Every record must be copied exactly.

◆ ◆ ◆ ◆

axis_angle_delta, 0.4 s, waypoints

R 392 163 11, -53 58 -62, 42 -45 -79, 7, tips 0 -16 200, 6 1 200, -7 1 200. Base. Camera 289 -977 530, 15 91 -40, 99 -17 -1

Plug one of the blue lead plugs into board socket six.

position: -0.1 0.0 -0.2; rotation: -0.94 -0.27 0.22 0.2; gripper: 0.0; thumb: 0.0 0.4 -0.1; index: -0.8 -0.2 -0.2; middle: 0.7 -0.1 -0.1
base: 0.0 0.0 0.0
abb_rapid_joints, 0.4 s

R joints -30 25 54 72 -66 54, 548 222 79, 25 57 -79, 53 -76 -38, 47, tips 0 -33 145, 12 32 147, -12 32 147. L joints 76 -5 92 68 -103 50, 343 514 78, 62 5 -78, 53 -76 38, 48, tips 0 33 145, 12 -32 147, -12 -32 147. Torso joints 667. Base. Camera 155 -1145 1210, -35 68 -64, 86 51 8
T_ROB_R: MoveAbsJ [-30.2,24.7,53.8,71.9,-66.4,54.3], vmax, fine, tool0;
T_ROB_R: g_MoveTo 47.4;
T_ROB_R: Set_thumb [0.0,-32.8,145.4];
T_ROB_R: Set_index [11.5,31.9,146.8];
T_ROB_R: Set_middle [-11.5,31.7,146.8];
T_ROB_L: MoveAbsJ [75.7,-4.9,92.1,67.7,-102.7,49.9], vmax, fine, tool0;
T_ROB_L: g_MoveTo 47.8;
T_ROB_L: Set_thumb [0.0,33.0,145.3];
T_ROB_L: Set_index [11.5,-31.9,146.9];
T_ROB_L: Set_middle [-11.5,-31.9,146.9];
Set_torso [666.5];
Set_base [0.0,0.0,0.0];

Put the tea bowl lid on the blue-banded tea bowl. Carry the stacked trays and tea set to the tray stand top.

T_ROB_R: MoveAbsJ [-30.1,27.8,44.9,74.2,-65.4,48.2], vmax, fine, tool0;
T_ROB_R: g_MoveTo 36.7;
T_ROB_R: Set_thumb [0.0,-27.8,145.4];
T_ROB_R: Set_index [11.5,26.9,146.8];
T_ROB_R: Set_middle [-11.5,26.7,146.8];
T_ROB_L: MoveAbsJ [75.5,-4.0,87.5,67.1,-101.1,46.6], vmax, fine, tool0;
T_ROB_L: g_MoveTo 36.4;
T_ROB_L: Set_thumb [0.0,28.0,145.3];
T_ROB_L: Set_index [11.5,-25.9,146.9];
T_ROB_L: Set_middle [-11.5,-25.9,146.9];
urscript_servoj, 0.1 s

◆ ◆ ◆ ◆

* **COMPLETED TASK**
axis_angle_delta, 0.4 s, waypoints

R 392 163 11, -53 58 -62, 42 -45 -79, 7, tips 0 -16 200, 6 1 200, -7 1 200. Base. Camera 289 -977 530, 15 91 -40, 99 -17 -1

Plug one of the blue lead plugs into board socket six.

position: -0.1 0.0 -0.2; rotation: -0.94 -0.27 0.22 0.2; gripper: 0.0; thumb: 0.0 0.4 -0.1; index: -0.8 -0.2 -0.2; middle: 0.7 -0.1 -0.1
base: 0.0 0.0 0.0
abb_rapid_joints, 0.4 s

R joints -30 25 54 72 -66 54, 548 222 79, 25 57 -79, 53 -76 -38, 47, tips 0 -33 145, 12 32 147, -12 32 147. L joints 76 -5 92 68 -103 50, 343 514 78, 62 5 -78, 53 -76 38, 48, tips 0 33 145, 12 -32 147, -12 -32 147. Torso joints 667. Base. Camera 155 -1145 1210, -35 68 -64, 86 51 8
T_ROB_R: MoveAbsJ [-30.2,24.7,53.8,71.9,-66.4,54.3], vmax, fine, tool0;
T_ROB_R: g_MoveTo 47.4;
T_ROB_R: Set_thumb [0.0,-32.8,145.4];
T_ROB_R: Set_index [11.5,31.9,146.8];
T_ROB_R: Set_middle [-11.5,31.7,146.8];
T_ROB_L: MoveAbsJ [75.7,-4.9,92.1,67.7,-102.7,49.9], vmax, fine, tool0;
T_ROB_L: g_MoveTo 47.8;
T_ROB_L: Set_thumb [0.0,33.0,145.3];
T_ROB_L: Set_index [11.5,-31.9,146.9];
T_ROB_L: Set_middle [-11.5,-31.9,146.9];
Set_torso [666.5];
Set_base [0.0,0.0,0.0];

Put the tea bowl lid on the blue-banded tea bowl. Carry the stacked trays and tea set to the tray stand top.

T_ROB_R: MoveAbsJ [-30.1,27.8,44.9,74.2,-65.4,48.2], vmax, fine, tool0;
T_ROB_R: g_MoveTo 36.7;
T_ROB_R: Set_thumb [0.0,-27.8,145.4];
T_ROB_R: Set_index [11.5,26.9,146.8];
T_ROB_R: Set_middle [-11.5,26.7,146.8];
T_ROB_L: MoveAbsJ [75.5,-4.0,87.5,67.1,-101.1,46.6], vmax, fine, tool0;
T_ROB_L: g_MoveTo 36.4;
T_ROB_L: Set_thumb [0.0,28.0,145.3];
T_ROB_L: Set_index [11.5,-25.9,146.9];
T_ROB_L: Set_middle [-11.5,-25.9,146.9];
urscript_servoj, 0.1 s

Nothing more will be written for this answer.